Krasner was a painter and was married to Jackson Pollock, whose career she helped advance. Along with being a painter, de Kooning was married to Willem de Kooning. Frankenthaler dated critic Clement Greenberg, who embraced the movement.
Prasad Paul Duffy, a playwright, director and former East Hampton resident, has written Strokes of Genius focusing on the three women, their work, worries, wishes and balancing act in a movement and art world then dominated by males.
Strokes of Genius, which he is also directing, is set in Greenwich Village and Springs, and is debuting at Theater for the New City’s Dream Up Festival September 13–18 in the East Village.
Susan Hochtman plays Krasner, Olivia Jampol plays Frankenthaler and Corinne Britti plays Elaine de Kooning.
“Originally, I wrote it as a six-character play with the three women and their three famous male partners,” Duffy said. “Last year, I decided to abstract it and I cut the men from the play. I opened it up to tell the story exclusively through the women’s point of view.”
That doesn’t mean the male artists have been excluded; but the play is about three female (not exactly “hidden”) figures finding their voices and identity, and helping create a movement.
“The men are part of it. They talk to them offstage. They talk about them,” Duffy continued. “They were heavily influenced by them and were in love with them.”
Duffy is directing the show, the latest effort in a career spanning writing and direction. He has directed various plays such as Bullpen by Dennis Watlington starring Giancarlo Esposito and Wendell Pierce (of The Wire), and When the Chickens Come Home to Roost, Laurence Holder’s play about Malcolm X.
“It’s really about these women empowering themselves to pursue their dream, never giving up until they were recognized with retrospectives before and after their death,” he said.
The play mixes the women’s words with the playwright’s, creating a kind of collage of conversations that follow their own trajectory in a plot that tells the tale of a time and of their lives.
“I culled from interviews and random quotes and I finessed them into scenes, imagining the dialogue between these women when they were hanging out,” Duffy said. “They tell their stories through monologues, their exact words. That’s where I was writing it as an Abstract Expressionist playwright. I abstracted their words into a funny, emotional play about these three maverick women artists.”

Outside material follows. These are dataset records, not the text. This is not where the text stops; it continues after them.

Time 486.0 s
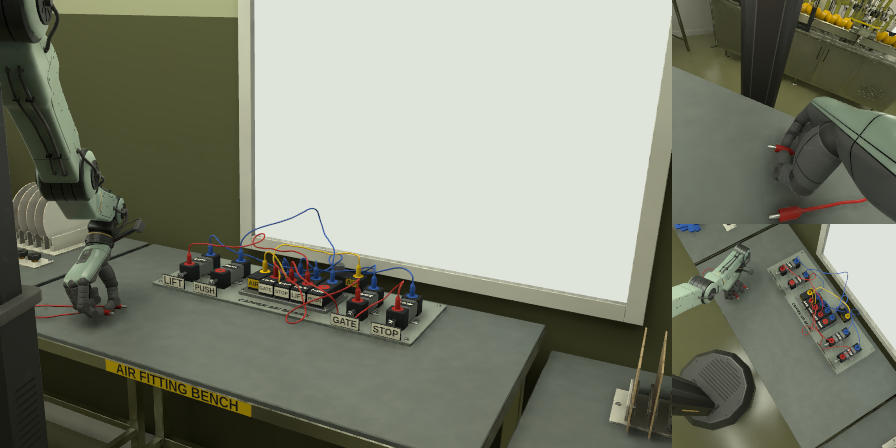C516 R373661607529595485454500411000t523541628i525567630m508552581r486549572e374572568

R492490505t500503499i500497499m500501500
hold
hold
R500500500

Duffy sees the East End, also a character along with Greenwich Village, as providing the peace and quiet that let these artists’ minds run wild.
“You could say that being in the Hamptons inspired their work,” Duffy said. “They needed to get out of the claustrophobic intensity of New York City.”
The Pollocks and the de Koonings, Duffy said, are “part of the Hamptons history and Greenwich Village history,” noting Frankenthaler often visited the Pollocks. The play, while covering a wider span, is framed around the Ninth Street Art Show.
“The downtown artists shifted the focus from Paris to New York,” Duffy said of the art show where Elaine de Kooning was a key organizer. “Modern art wouldn’t have happened the way it did if that show hadn’t happened.”
Duffy, whose research included biographies and interviews, believes Krasner, for instance, was crucial in advancing her husband’s painting career.
“She helped make him a household name. He was on the cover of Life magazine,” he said. “He helped launch the Abstract Expressionist movement. She as a woman was struggling for her work to be recognized alongside the men.”
Krasner, he said, is more conservative, while Elaine de Kooning “is more progressive or flamboyant with her sexuality.”
“They are frenemies, because their husbands are rivals/colleagues, being the two top Abstract Expressionists of their day,” he said.
The dialogue at one point crystalizes the paradox of trying to advance their painting career and those of their spouse.
“You know what they say, ‘Behind every great man is a greater woman,’” Lee Krasner says in the play.
“Yeah, that’s because we have to help hold them up, because they’re too drunk to stand,” Elaine de Kooning replies.
The play tells a story of artists and a particular time. “At the end of the play, the three women realize they have more in common than differences,” Duffy said.
East Enders interested in this subject can visit the Pollock-Krasner House and Study Center, a national historic landmark, in East Hampton. But the play shows these three artists, alive again in part in their words, navigating the art world and life.
“It’s really about these women empowering themselves to pursue their dream, never giving up until they were recognized with retrospectives before and after their death,” Duffy said. “Their work is worth millions.”
Strokes of Genius, written and directed by former Hamptons resident Prasad Paul Duffy, part of Dream Up Festival, Theater For The New City, 155 1st Avenue, New York; Tuesday, September 13 at 9 p.m., Wednesday, September 14 at 6:30 p.m., Thursday, September 15 at 6:30 p.m., Saturday, September 17 at 2 p.m. and Sunday, September 18 at 8 p.m. Tickets $18 at dreamupfestival.org.